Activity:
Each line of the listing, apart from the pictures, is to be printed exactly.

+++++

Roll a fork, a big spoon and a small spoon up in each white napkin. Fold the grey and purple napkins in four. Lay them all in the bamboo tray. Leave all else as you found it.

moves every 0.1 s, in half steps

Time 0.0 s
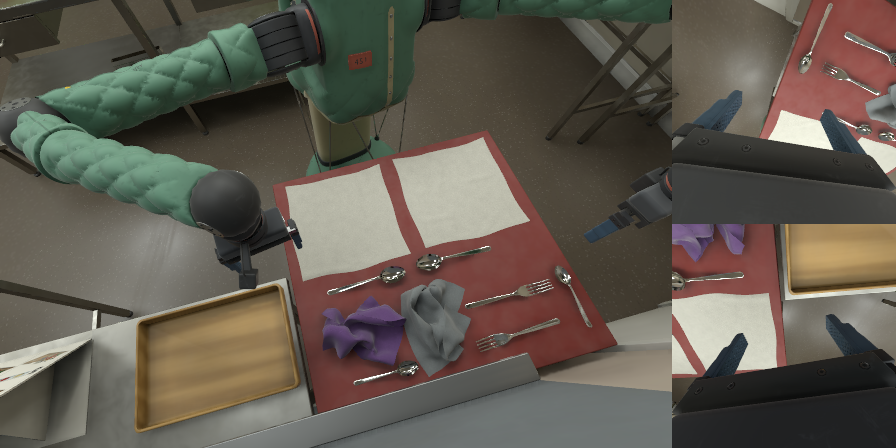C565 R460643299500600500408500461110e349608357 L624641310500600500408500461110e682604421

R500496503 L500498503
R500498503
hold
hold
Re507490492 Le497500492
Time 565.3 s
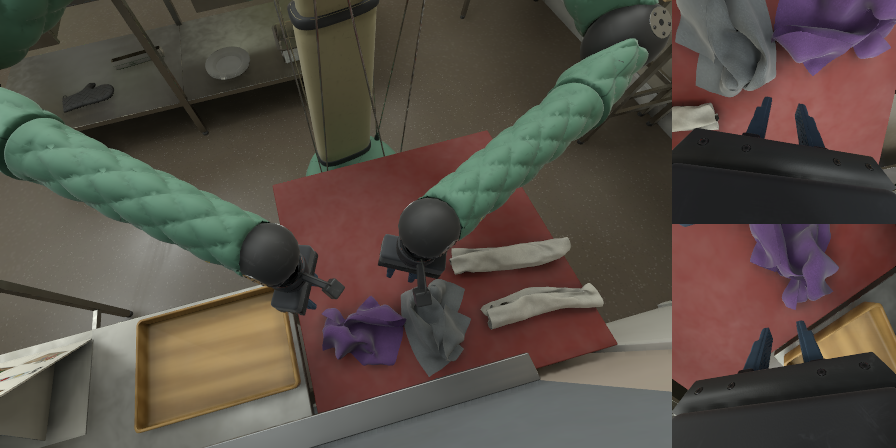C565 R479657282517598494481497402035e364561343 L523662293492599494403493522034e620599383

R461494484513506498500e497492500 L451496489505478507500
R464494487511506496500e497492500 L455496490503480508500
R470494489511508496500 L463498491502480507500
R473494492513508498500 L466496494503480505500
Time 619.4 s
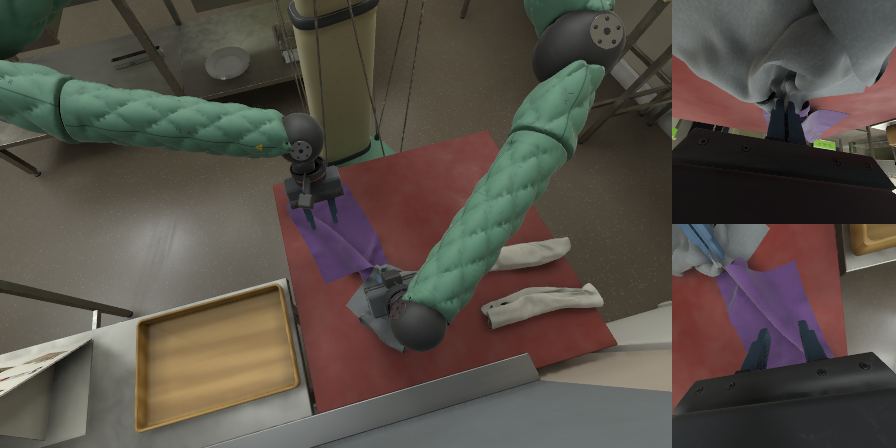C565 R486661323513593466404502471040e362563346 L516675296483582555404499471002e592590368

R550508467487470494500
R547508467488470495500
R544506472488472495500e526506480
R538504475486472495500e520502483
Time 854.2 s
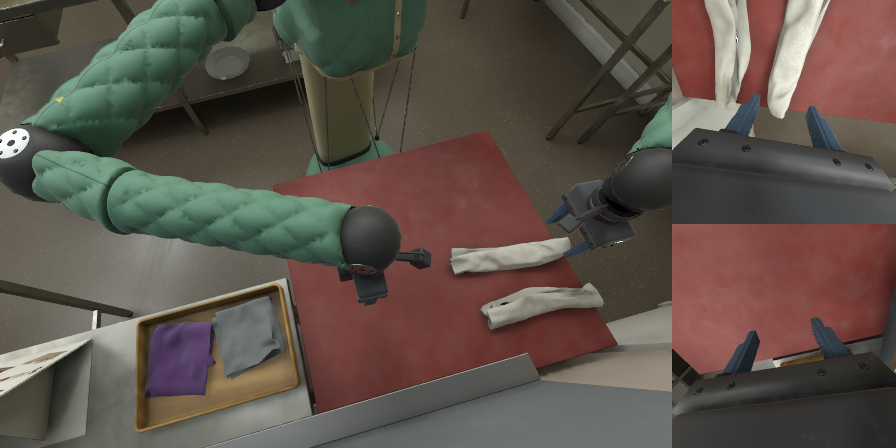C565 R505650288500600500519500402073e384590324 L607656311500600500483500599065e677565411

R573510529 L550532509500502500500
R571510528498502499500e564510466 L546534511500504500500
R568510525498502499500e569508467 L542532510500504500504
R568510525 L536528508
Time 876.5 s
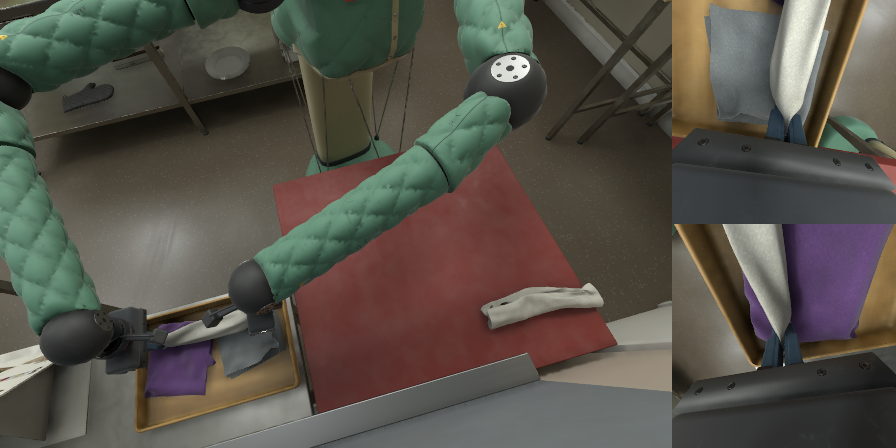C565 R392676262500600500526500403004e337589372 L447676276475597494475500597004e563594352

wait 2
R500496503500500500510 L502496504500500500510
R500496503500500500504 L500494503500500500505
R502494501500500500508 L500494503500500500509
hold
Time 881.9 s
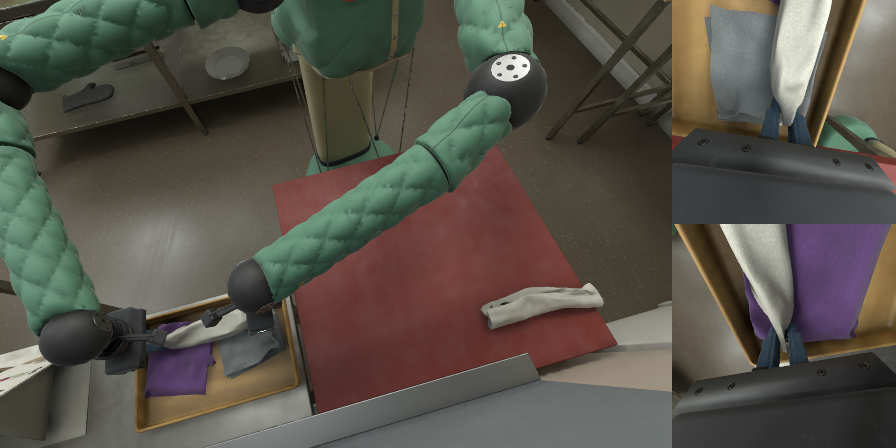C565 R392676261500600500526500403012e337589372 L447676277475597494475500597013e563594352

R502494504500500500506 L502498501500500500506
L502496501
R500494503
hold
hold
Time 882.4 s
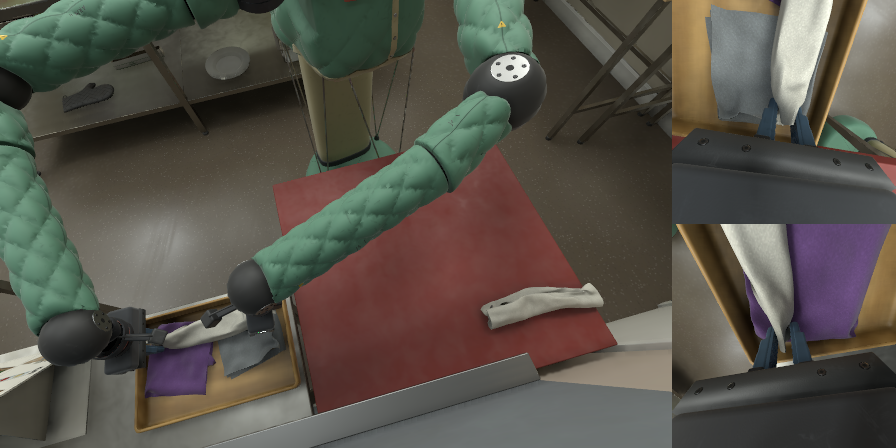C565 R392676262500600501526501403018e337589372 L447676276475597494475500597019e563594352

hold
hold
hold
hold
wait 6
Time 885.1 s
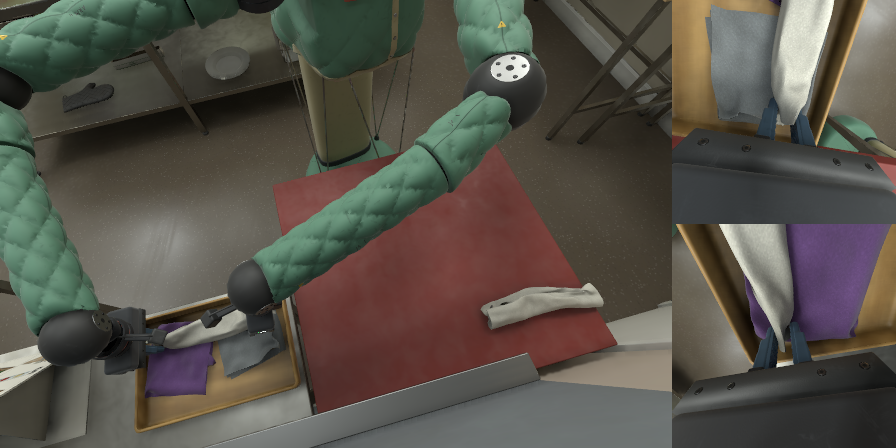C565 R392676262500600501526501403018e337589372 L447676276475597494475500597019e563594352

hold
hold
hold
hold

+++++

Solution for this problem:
Roll a fork, a big spoon and a small spoon up in each white napkin. Fold the grey and purple napkins in four. Lay them all in the bamboo tray. Leave all else as you found it.

moves every 0.1 s, in half steps

Time 0.0 s
C565 R460643299500600500408500461110e349608357 L624641310500600500408500461110e682604421

R500496503 L500498503
R500498503
hold
hold
Re507490492 Le497500492
Time 565.3 s
C565 R479657282517598494481497402035e364561343 L523662293492599494403493522034e620599383

R461494484513506498500e497492500 L451496489505478507500
R464494487511506496500e497492500 L455496490503480508500
R470494489511508496500 L463498491502480507500
R473494492513508498500 L466496494503480505500
Time 619.4 s
C565 R486661323513593466404502471040e362563346 L516675296483582555404499471002e592590368

R550508467487470494500
R547508467488470495500
R544506472488472495500e526506480
R538504475486472495500e520502483
Time 854.2 s
C565 R505650288500600500519500402073e384590324 L607656311500600500483500599065e677565411

R573510529 L550532509500502500500
R571510528498502499500e564510466 L546534511500504500500
R568510525498502499500e569508467 L542532510500504500504
R568510525 L536528508
Time 876.5 s
C565 R392676262500600500526500403004e337589372 L447676276475597494475500597004e563594352

wait 2
R500496503500500500510 L502496504500500500510
R500496503500500500504 L500494503500500500505
R502494501500500500508 L500494503500500500509
hold
Time 881.9 s
C565 R392676261500600500526500403012e337589372 L447676277475597494475500597013e563594352

R502494504500500500506 L502498501500500500506
L502496501
R500494503
hold
hold
Time 882.4 s
C565 R392676262500600501526501403018e337589372 L447676276475597494475500597019e563594352

hold
hold
hold
hold
wait 6
Time 885.1 s
C565 R392676262500600501526501403018e337589372 L447676276475597494475500597019e563594352

hold
hold
hold
hold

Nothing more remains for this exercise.